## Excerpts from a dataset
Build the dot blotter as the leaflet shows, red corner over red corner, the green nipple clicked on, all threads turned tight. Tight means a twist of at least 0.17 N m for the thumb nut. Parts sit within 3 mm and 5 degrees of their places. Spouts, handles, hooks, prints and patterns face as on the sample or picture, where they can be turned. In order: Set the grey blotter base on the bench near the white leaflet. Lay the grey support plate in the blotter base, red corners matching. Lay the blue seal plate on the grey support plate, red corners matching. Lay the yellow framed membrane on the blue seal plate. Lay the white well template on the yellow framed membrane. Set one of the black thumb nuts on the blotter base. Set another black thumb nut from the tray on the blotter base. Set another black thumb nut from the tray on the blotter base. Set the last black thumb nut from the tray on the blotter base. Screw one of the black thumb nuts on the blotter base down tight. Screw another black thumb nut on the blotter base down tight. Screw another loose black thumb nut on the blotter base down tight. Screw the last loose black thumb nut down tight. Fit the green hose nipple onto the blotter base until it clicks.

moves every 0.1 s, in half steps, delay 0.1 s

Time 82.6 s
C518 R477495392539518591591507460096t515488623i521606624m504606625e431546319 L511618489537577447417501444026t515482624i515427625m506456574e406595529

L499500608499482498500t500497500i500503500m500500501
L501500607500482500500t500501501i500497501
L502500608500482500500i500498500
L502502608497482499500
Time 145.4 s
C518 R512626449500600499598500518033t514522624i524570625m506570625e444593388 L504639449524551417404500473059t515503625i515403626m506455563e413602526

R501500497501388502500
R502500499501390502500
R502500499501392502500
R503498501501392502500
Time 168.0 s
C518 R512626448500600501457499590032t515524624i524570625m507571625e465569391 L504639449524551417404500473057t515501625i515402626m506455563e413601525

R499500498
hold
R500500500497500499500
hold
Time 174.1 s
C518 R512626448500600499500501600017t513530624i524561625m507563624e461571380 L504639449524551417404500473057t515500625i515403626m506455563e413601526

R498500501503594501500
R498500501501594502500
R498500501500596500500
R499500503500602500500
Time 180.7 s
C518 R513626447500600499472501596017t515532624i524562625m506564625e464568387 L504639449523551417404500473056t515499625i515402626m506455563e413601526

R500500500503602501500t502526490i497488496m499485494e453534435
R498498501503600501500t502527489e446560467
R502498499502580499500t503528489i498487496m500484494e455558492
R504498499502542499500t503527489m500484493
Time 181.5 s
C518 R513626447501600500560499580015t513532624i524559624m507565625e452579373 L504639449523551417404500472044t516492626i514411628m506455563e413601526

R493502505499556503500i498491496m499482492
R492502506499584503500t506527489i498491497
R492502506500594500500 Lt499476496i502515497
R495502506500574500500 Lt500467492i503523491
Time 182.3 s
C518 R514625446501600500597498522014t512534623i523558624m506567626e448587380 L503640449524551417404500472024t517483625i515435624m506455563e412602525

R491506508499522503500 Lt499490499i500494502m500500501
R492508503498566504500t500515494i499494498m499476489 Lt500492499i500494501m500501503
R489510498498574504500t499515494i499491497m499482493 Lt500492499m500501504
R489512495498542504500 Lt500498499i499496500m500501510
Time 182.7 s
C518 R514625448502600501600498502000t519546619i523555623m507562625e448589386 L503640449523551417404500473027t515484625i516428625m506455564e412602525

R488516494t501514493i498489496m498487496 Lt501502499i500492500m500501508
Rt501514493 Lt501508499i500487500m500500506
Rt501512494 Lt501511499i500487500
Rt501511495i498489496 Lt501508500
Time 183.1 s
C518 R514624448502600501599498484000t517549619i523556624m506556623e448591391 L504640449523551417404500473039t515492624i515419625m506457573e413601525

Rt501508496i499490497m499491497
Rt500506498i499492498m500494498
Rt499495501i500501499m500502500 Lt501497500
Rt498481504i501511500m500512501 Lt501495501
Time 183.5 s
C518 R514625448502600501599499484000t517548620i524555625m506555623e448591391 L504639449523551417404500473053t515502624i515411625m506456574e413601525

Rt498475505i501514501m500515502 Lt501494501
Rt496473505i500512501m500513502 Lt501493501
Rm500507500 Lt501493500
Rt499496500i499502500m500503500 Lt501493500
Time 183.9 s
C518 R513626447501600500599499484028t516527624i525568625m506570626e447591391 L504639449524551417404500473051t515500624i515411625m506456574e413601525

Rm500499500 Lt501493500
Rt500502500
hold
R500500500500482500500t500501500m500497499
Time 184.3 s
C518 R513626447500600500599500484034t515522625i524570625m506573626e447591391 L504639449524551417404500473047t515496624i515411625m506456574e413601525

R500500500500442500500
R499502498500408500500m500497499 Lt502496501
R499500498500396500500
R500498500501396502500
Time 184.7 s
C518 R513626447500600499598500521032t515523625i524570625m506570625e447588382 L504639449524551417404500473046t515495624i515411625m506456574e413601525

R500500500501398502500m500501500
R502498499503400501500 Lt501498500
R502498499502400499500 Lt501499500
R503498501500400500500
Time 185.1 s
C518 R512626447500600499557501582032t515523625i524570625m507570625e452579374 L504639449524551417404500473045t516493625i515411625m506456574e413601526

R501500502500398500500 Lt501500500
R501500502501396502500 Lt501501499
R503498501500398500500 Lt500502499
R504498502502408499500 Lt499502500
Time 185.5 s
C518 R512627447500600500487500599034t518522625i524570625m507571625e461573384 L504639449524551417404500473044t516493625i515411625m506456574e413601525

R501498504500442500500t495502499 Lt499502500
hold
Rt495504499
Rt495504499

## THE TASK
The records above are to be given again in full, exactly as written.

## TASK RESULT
Build the dot blotter as the leaflet shows, red corner over red corner, the green nipple clicked on, all threads turned tight. Tight means a twist of at least 0.17 N m for the thumb nut. Parts sit within 3 mm and 5 degrees of their places. Spouts, handles, hooks, prints and patterns face as on the sample or picture, where they can be turned. In order: Set the grey blotter base on the bench near the white leaflet. Lay the grey support plate in the blotter base, red corners matching. Lay the blue seal plate on the grey support plate, red corners matching. Lay the yellow framed membrane on the blue seal plate. Lay the white well template on the yellow framed membrane. Set one of the black thumb nuts on the blotter base. Set another black thumb nut from the tray on the blotter base. Set another black thumb nut from the tray on the blotter base. Set the last black thumb nut from the tray on the blotter base. Screw one of the black thumb nuts on the blotter base down tight. Screw another black thumb nut on the blotter base down tight. Screw another loose black thumb nut on the blotter base down tight. Screw the last loose black thumb nut down tight. Fit the green hose nipple onto the blotter base until it clicks.

moves every 0.1 s, in half steps, delay 0.1 s

Time 82.6 s
C518 R477495392539518591591507460096t515488623i521606624m504606625e431546319 L511618489537577447417501444026t515482624i515427625m506456574e406595529

L499500608499482498500t500497500i500503500m500500501
L501500607500482500500t500501501i500497501
L502500608500482500500i500498500
L502502608497482499500
Time 145.4 s
C518 R512626449500600499598500518033t514522624i524570625m506570625e444593388 L504639449524551417404500473059t515503625i515403626m506455563e413602526

R501500497501388502500
R502500499501390502500
R502500499501392502500
R503498501501392502500
Time 168.0 s
C518 R512626448500600501457499590032t515524624i524570625m507571625e465569391 L504639449524551417404500473057t515501625i515402626m506455563e413601525

R499500498
hold
R500500500497500499500
hold
Time 174.1 s
C518 R512626448500600499500501600017t513530624i524561625m507563624e461571380 L504639449524551417404500473057t515500625i515403626m506455563e413601526

R498500501503594501500
R498500501501594502500
R498500501500596500500
R499500503500602500500
Time 180.7 s
C518 R513626447500600499472501596017t515532624i524562625m506564625e464568387 L504639449523551417404500473056t515499625i515402626m506455563e413601526

R500500500503602501500t502526490i497488496m499485494e453534435
R498498501503600501500t502527489e446560467
R502498499502580499500t503528489i498487496m500484494e455558492
R504498499502542499500t503527489m500484493
Time 181.5 s
C518 R513626447501600500560499580015t513532624i524559624m507565625e452579373 L504639449523551417404500472044t516492626i514411628m506455563e413601526

R493502505499556503500i498491496m499482492
R492502506499584503500t506527489i498491497
R492502506500594500500 Lt499476496i502515497
R495502506500574500500 Lt500467492i503523491
Time 182.3 s
C518 R514625446501600500597498522014t512534623i523558624m506567626e448587380 L503640449524551417404500472024t517483625i515435624m506455563e412602525

R491506508499522503500 Lt499490499i500494502m500500501
R492508503498566504500t500515494i499494498m499476489 Lt500492499i500494501m500501503
R489510498498574504500t499515494i499491497m499482493 Lt500492499m500501504
R489512495498542504500 Lt500498499i499496500m500501510
Time 182.7 s
C518 R514625448502600501600498502000t519546619i523555623m507562625e448589386 L503640449523551417404500473027t515484625i516428625m506455564e412602525

R488516494t501514493i498489496m498487496 Lt501502499i500492500m500501508
Rt501514493 Lt501508499i500487500m500500506
Rt501512494 Lt501511499i500487500
Rt501511495i498489496 Lt501508500
Time 183.1 s
C518 R514624448502600501599498484000t517549619i523556624m506556623e448591391 L504640449523551417404500473039t515492624i515419625m506457573e413601525

Rt501508496i499490497m499491497
Rt500506498i499492498m500494498
Rt499495501i500501499m500502500 Lt501497500
Rt498481504i501511500m500512501 Lt501495501
Time 183.5 s
C518 R514625448502600501599499484000t517548620i524555625m506555623e448591391 L504639449523551417404500473053t515502624i515411625m506456574e413601525

Rt498475505i501514501m500515502 Lt501494501
Rt496473505i500512501m500513502 Lt501493501
Rm500507500 Lt501493500
Rt499496500i499502500m500503500 Lt501493500
Time 183.9 s
C518 R513626447501600500599499484028t516527624i525568625m506570626e447591391 L504639449524551417404500473051t515500624i515411625m506456574e413601525

Rm500499500 Lt501493500
Rt500502500
hold
R500500500500482500500t500501500m500497499
Time 184.3 s
C518 R513626447500600500599500484034t515522625i524570625m506573626e447591391 L504639449524551417404500473047t515496624i515411625m506456574e413601525

R500500500500442500500
R499502498500408500500m500497499 Lt502496501
R499500498500396500500
R500498500501396502500
Time 184.7 s
C518 R513626447500600499598500521032t515523625i524570625m506570625e447588382 L504639449524551417404500473046t515495624i515411625m506456574e413601525

R500500500501398502500m500501500
R502498499503400501500 Lt501498500
R502498499502400499500 Lt501499500
R503498501500400500500
Time 185.1 s
C518 R512626447500600499557501582032t515523625i524570625m507570625e452579374 L504639449524551417404500473045t516493625i515411625m506456574e413601526

R501500502500398500500 Lt501500500
R501500502501396502500 Lt501501499
R503498501500398500500 Lt500502499
R504498502502408499500 Lt499502500
Time 185.5 s
C518 R512627447500600500487500599034t518522625i524570625m507571625e461573384 L504639449524551417404500473044t516493625i515411625m506456574e413601525

R501498504500442500500t495502499 Lt499502500
hold
Rt495504499
Rt495504499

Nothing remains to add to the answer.